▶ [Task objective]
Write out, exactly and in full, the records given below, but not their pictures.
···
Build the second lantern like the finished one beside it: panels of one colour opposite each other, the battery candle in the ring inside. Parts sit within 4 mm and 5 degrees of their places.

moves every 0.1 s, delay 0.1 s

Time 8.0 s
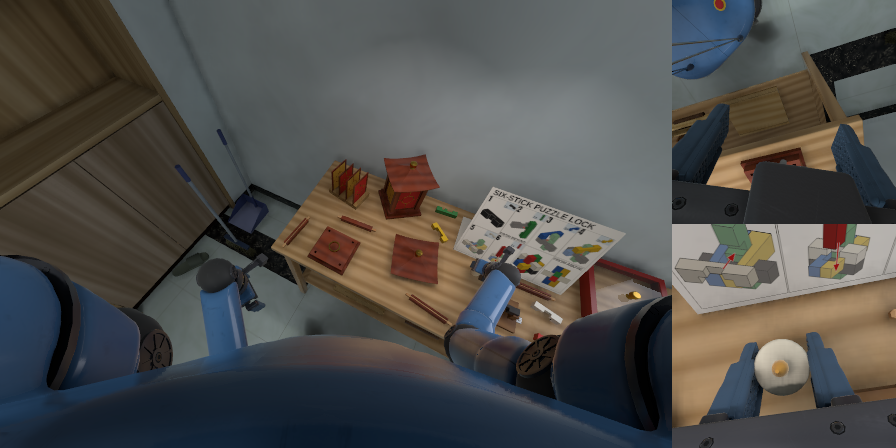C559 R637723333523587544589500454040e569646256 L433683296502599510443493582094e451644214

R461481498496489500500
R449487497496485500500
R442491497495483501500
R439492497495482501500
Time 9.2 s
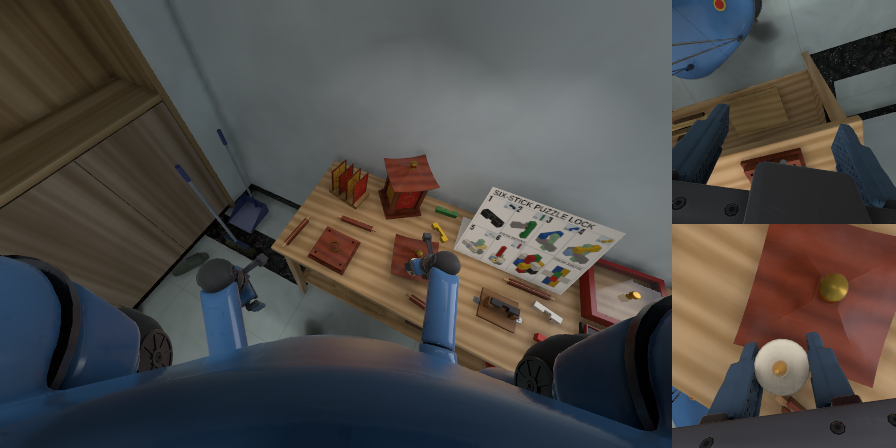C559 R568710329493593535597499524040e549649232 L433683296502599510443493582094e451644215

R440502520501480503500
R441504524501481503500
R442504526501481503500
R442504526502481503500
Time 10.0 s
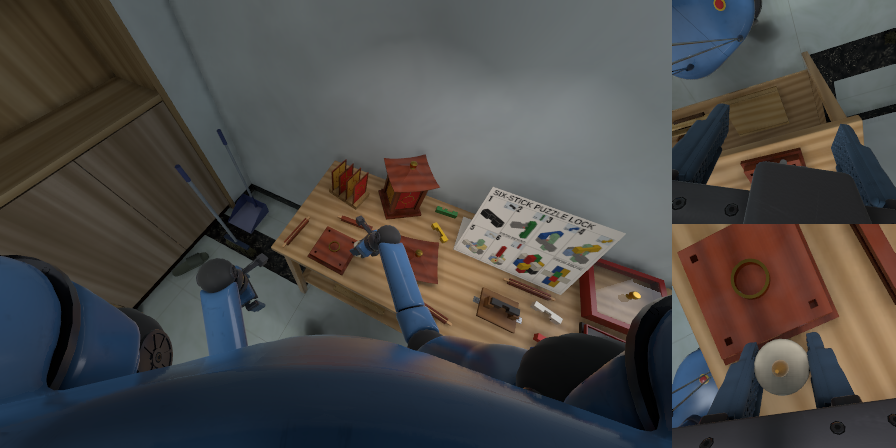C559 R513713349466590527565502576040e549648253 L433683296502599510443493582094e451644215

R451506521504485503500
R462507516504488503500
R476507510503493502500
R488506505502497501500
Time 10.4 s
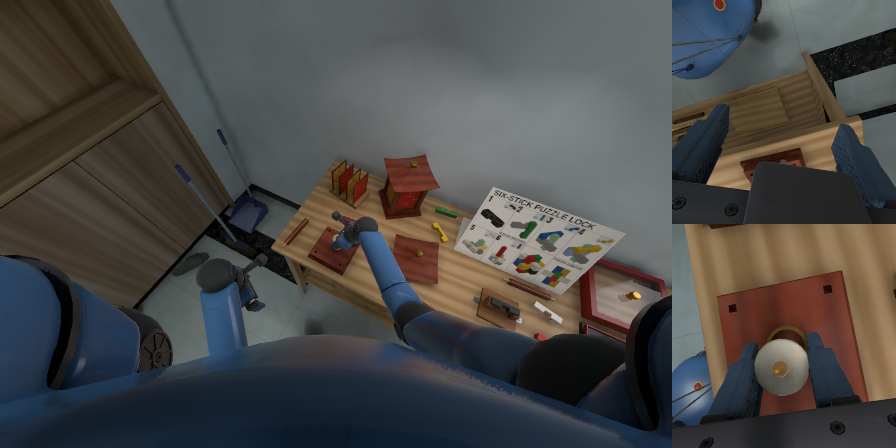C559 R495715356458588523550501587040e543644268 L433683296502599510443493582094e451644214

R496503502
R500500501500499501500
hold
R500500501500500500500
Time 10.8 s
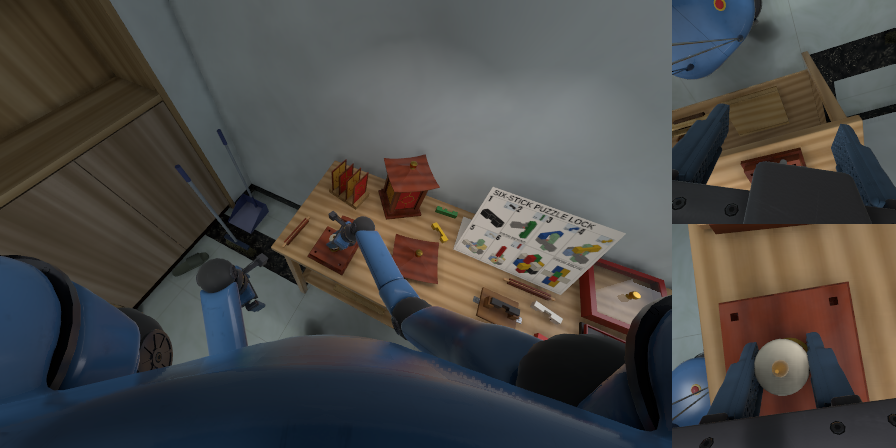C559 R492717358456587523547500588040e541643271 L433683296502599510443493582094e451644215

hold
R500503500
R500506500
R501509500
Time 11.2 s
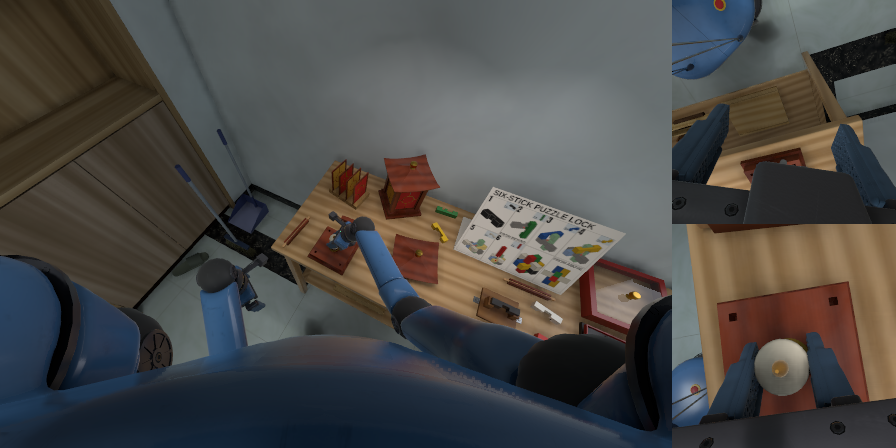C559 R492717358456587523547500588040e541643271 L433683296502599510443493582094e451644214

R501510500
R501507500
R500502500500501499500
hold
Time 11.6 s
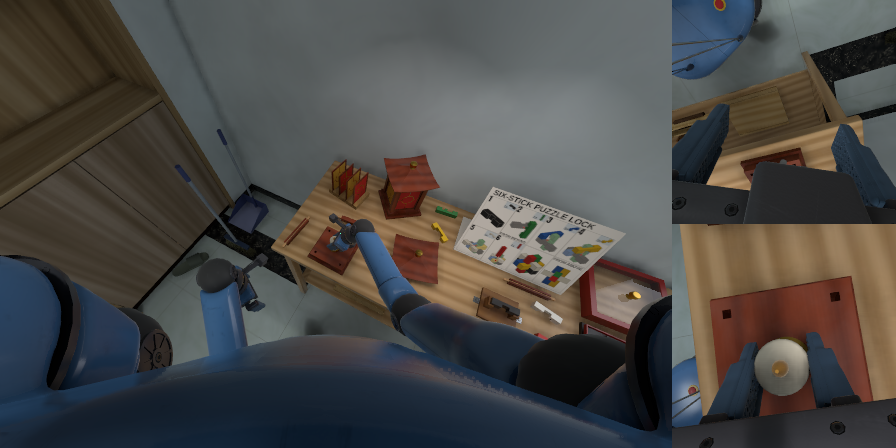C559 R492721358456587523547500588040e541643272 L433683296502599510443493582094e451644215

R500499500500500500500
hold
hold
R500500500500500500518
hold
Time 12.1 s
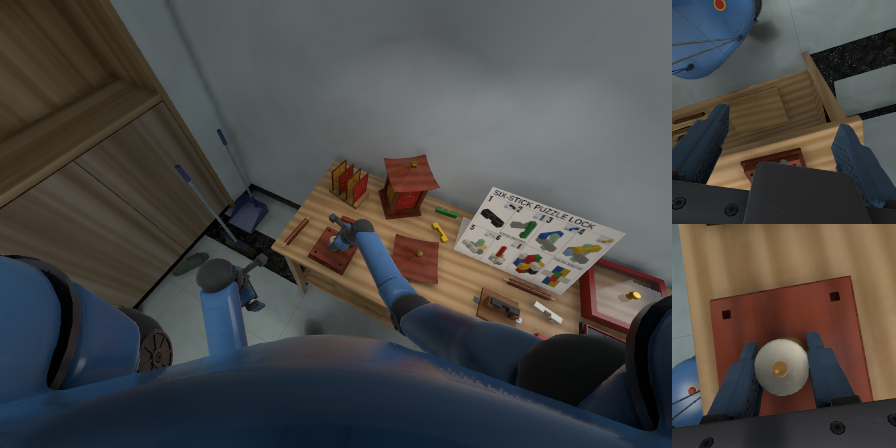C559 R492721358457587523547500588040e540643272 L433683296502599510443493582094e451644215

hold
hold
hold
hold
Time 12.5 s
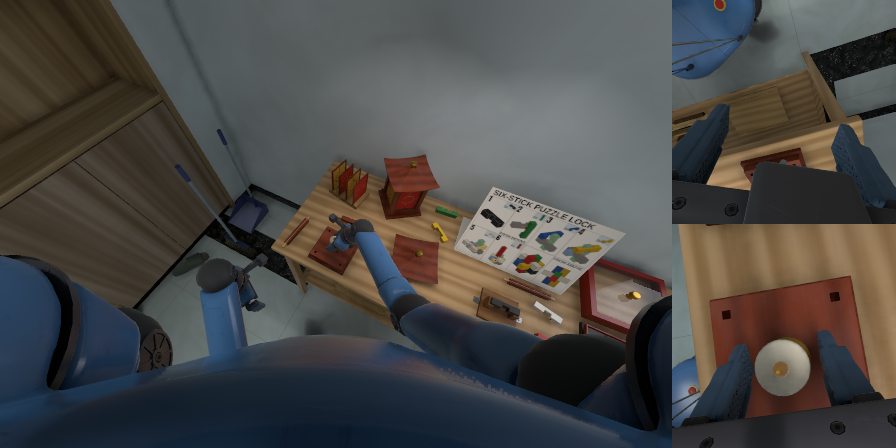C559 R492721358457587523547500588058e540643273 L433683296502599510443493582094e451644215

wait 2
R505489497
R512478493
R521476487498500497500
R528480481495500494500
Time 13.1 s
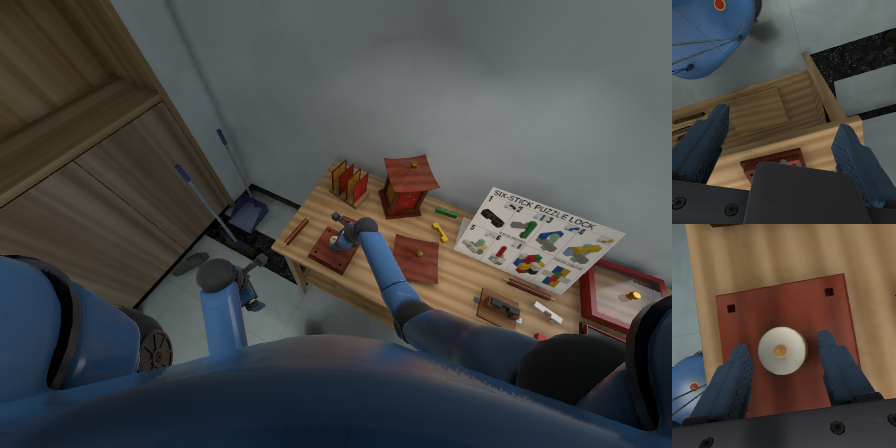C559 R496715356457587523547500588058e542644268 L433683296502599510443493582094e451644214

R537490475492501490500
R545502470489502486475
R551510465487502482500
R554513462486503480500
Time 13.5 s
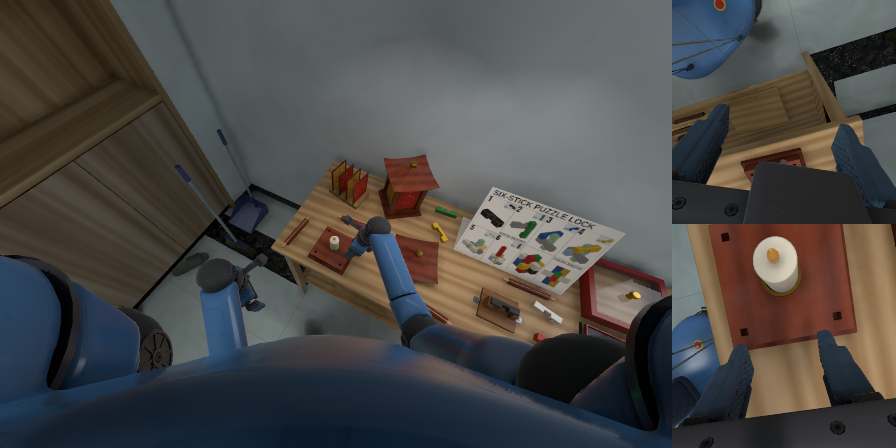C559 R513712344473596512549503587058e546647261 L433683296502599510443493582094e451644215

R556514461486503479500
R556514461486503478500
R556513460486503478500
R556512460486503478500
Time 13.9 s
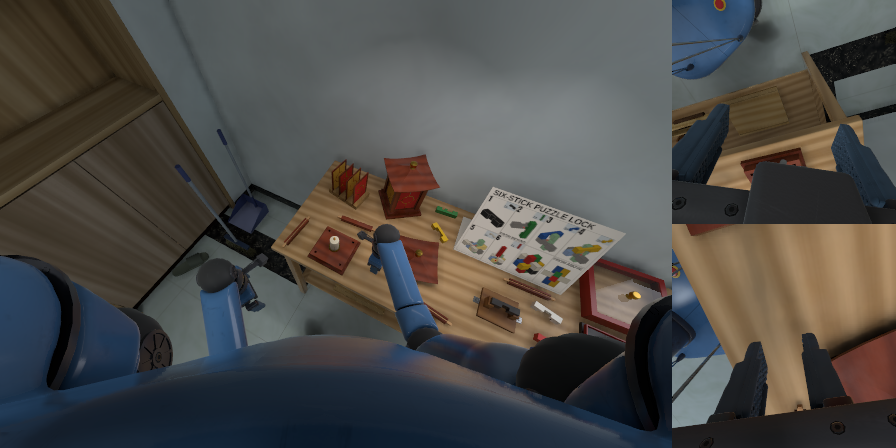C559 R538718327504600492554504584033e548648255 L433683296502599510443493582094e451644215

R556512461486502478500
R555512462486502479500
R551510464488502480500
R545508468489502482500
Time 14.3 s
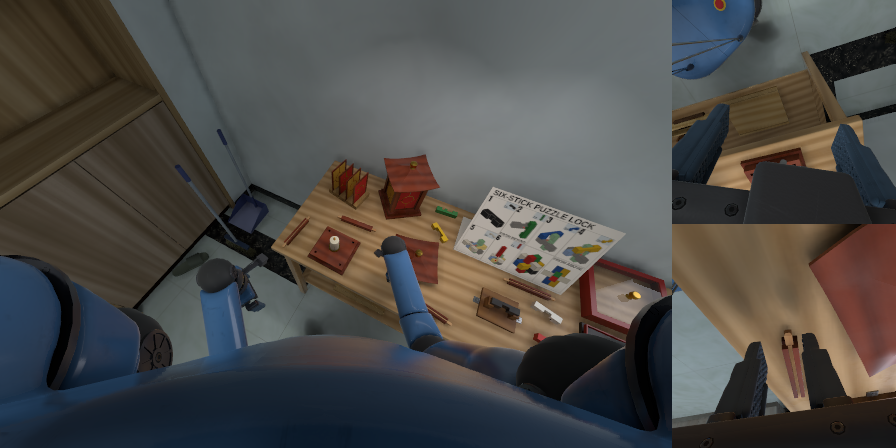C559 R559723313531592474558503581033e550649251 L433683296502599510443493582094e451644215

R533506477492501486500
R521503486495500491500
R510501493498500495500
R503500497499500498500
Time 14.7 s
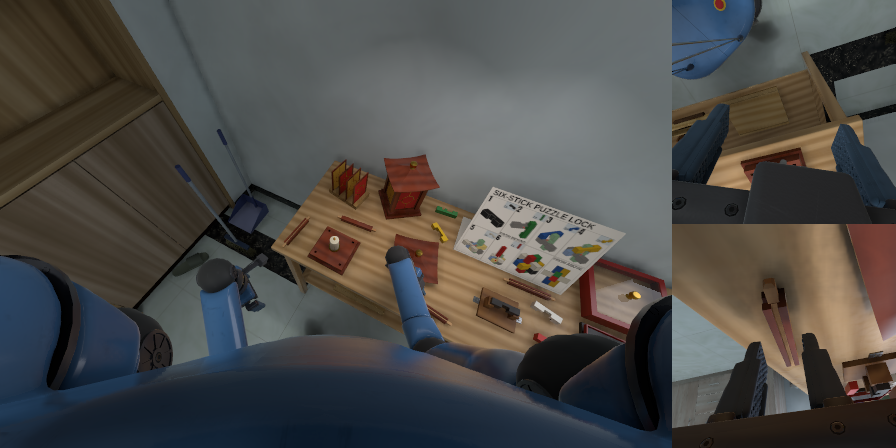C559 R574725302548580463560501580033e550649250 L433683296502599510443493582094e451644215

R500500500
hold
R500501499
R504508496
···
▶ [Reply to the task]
Build the second lantern like the finished one beside it: panels of one colour opposite each other, the battery candle in the ring inside. Parts sit within 4 mm and 5 degrees of their places.

moves every 0.1 s, delay 0.1 s

Time 8.0 s
C559 R637723333523587544589500454040e569646256 L433683296502599510443493582094e451644214

R461481498496489500500
R449487497496485500500
R442491497495483501500
R439492497495482501500
Time 9.2 s
C559 R568710329493593535597499524040e549649232 L433683296502599510443493582094e451644215

R440502520501480503500
R441504524501481503500
R442504526501481503500
R442504526502481503500
Time 10.0 s
C559 R513713349466590527565502576040e549648253 L433683296502599510443493582094e451644215

R451506521504485503500
R462507516504488503500
R476507510503493502500
R488506505502497501500
Time 10.4 s
C559 R495715356458588523550501587040e543644268 L433683296502599510443493582094e451644214

R496503502
R500500501500499501500
hold
R500500501500500500500
Time 10.8 s
C559 R492717358456587523547500588040e541643271 L433683296502599510443493582094e451644215

hold
R500503500
R500506500
R501509500
Time 11.2 s
C559 R492717358456587523547500588040e541643271 L433683296502599510443493582094e451644214

R501510500
R501507500
R500502500500501499500
hold
Time 11.6 s
C559 R492721358456587523547500588040e541643272 L433683296502599510443493582094e451644215

R500499500500500500500
hold
hold
R500500500500500500518
hold
Time 12.1 s
C559 R492721358457587523547500588040e540643272 L433683296502599510443493582094e451644215

hold
hold
hold
hold
Time 12.5 s
C559 R492721358457587523547500588058e540643273 L433683296502599510443493582094e451644215

wait 2
R505489497
R512478493
R521476487498500497500
R528480481495500494500
Time 13.1 s
C559 R496715356457587523547500588058e542644268 L433683296502599510443493582094e451644214

R537490475492501490500
R545502470489502486475
R551510465487502482500
R554513462486503480500
Time 13.5 s
C559 R513712344473596512549503587058e546647261 L433683296502599510443493582094e451644215

R556514461486503479500
R556514461486503478500
R556513460486503478500
R556512460486503478500
Time 13.9 s
C559 R538718327504600492554504584033e548648255 L433683296502599510443493582094e451644215

R556512461486502478500
R555512462486502479500
R551510464488502480500
R545508468489502482500
Time 14.3 s
C559 R559723313531592474558503581033e550649251 L433683296502599510443493582094e451644215

R533506477492501486500
R521503486495500491500
R510501493498500495500
R503500497499500498500
Time 14.7 s
C559 R574725302548580463560501580033e550649250 L433683296502599510443493582094e451644215

R500500500
hold
R500501499
R504508496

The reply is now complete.